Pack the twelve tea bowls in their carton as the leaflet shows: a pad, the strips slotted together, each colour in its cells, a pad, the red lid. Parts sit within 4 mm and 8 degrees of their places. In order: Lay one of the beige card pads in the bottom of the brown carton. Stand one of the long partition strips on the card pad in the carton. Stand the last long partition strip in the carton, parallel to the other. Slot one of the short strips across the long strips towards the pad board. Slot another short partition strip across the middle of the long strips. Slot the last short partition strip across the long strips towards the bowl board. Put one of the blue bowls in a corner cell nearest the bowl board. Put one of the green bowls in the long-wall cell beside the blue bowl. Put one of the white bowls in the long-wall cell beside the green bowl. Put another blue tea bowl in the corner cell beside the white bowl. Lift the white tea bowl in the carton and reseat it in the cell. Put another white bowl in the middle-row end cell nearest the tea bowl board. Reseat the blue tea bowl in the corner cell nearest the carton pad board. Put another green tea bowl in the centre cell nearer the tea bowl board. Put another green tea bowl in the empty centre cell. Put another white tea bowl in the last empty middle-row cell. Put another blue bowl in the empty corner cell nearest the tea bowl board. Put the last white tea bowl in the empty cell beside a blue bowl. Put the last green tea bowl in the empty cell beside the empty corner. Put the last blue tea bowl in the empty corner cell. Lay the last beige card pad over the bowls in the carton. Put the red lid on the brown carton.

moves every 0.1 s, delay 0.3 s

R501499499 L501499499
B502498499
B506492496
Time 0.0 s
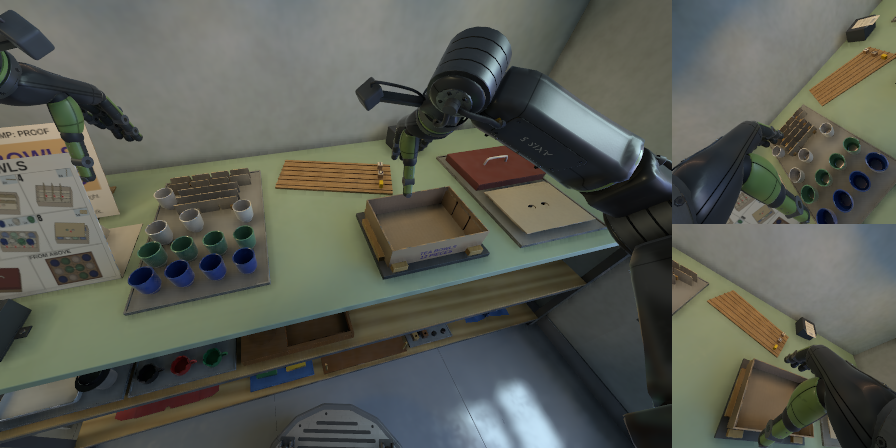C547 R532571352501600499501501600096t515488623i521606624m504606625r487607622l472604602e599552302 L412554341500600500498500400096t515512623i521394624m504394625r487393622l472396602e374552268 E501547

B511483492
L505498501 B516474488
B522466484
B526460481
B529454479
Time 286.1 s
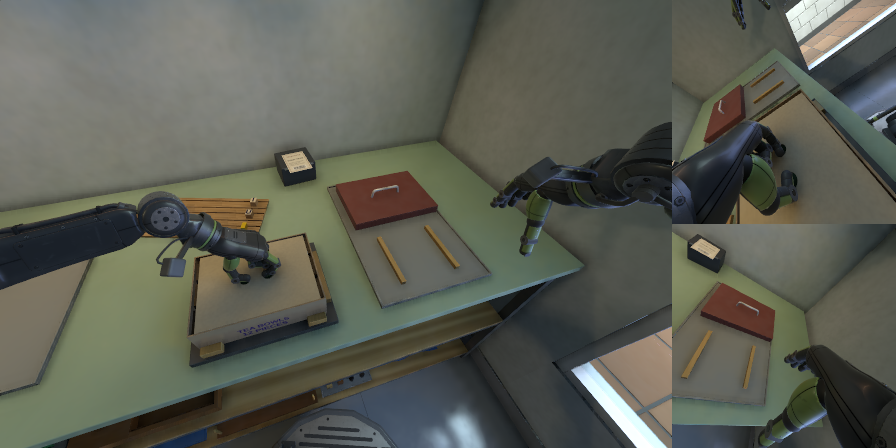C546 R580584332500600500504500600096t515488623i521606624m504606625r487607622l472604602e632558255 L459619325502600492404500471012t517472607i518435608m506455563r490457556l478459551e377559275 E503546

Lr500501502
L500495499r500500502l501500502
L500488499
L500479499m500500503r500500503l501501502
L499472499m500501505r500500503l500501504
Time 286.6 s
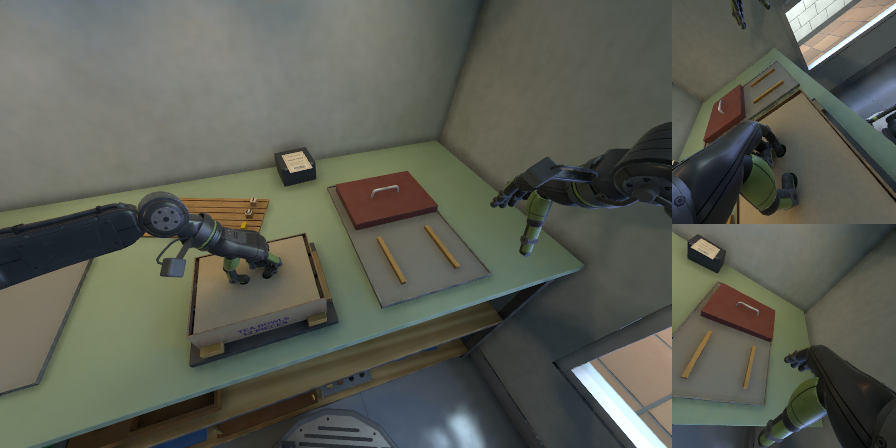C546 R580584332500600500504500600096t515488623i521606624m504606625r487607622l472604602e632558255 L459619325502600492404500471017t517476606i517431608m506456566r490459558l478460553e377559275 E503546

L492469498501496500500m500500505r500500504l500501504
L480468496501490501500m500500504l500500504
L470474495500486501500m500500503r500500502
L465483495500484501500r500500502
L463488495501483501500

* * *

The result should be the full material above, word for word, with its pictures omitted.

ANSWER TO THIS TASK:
Pack the twelve tea bowls in their carton as the leaflet shows: a pad, the strips slotted together, each colour in its cells, a pad, the red lid. Parts sit within 4 mm and 8 degrees of their places. In order: Lay one of the beige card pads in the bottom of the brown carton. Stand one of the long partition strips on the card pad in the carton. Stand the last long partition strip in the carton, parallel to the other. Slot one of the short strips across the long strips towards the pad board. Slot another short partition strip across the middle of the long strips. Slot the last short partition strip across the long strips towards the bowl board. Put one of the blue bowls in a corner cell nearest the bowl board. Put one of the green bowls in the long-wall cell beside the blue bowl. Put one of the white bowls in the long-wall cell beside the green bowl. Put another blue tea bowl in the corner cell beside the white bowl. Lift the white tea bowl in the carton and reseat it in the cell. Put another white bowl in the middle-row end cell nearest the tea bowl board. Reseat the blue tea bowl in the corner cell nearest the carton pad board. Put another green tea bowl in the centre cell nearer the tea bowl board. Put another green tea bowl in the empty centre cell. Put another white tea bowl in the last empty middle-row cell. Put another blue bowl in the empty corner cell nearest the tea bowl board. Put the last white tea bowl in the empty cell beside a blue bowl. Put the last green tea bowl in the empty cell beside the empty corner. Put the last blue tea bowl in the empty corner cell. Lay the last beige card pad over the bowls in the carton. Put the red lid on the brown carton.

moves every 0.1 s, delay 0.3 s

R501499499 L501499499
B502498499
B506492496
Time 0.0 s
C547 R532571352501600499501501600096t515488623i521606624m504606625r487607622l472604602e599552302 L412554341500600500498500400096t515512623i521394624m504394625r487393622l472396602e374552268 E501547

B511483492
L505498501 B516474488
B522466484
B526460481
B529454479
Time 286.1 s
C546 R580584332500600500504500600096t515488623i521606624m504606625r487607622l472604602e632558255 L459619325502600492404500471012t517472607i518435608m506455563r490457556l478459551e377559275 E503546

Lr500501502
L500495499r500500502l501500502
L500488499
L500479499m500500503r500500503l501501502
L499472499m500501505r500500503l500501504
Time 286.6 s
C546 R580584332500600500504500600096t515488623i521606624m504606625r487607622l472604602e632558255 L459619325502600492404500471017t517476606i517431608m506456566r490459558l478460553e377559275 E503546

L492469498501496500500m500500505r500500504l500501504
L480468496501490501500m500500504l500500504
L470474495500486501500m500500503r500500502
L465483495500484501500r500500502
L463488495501483501500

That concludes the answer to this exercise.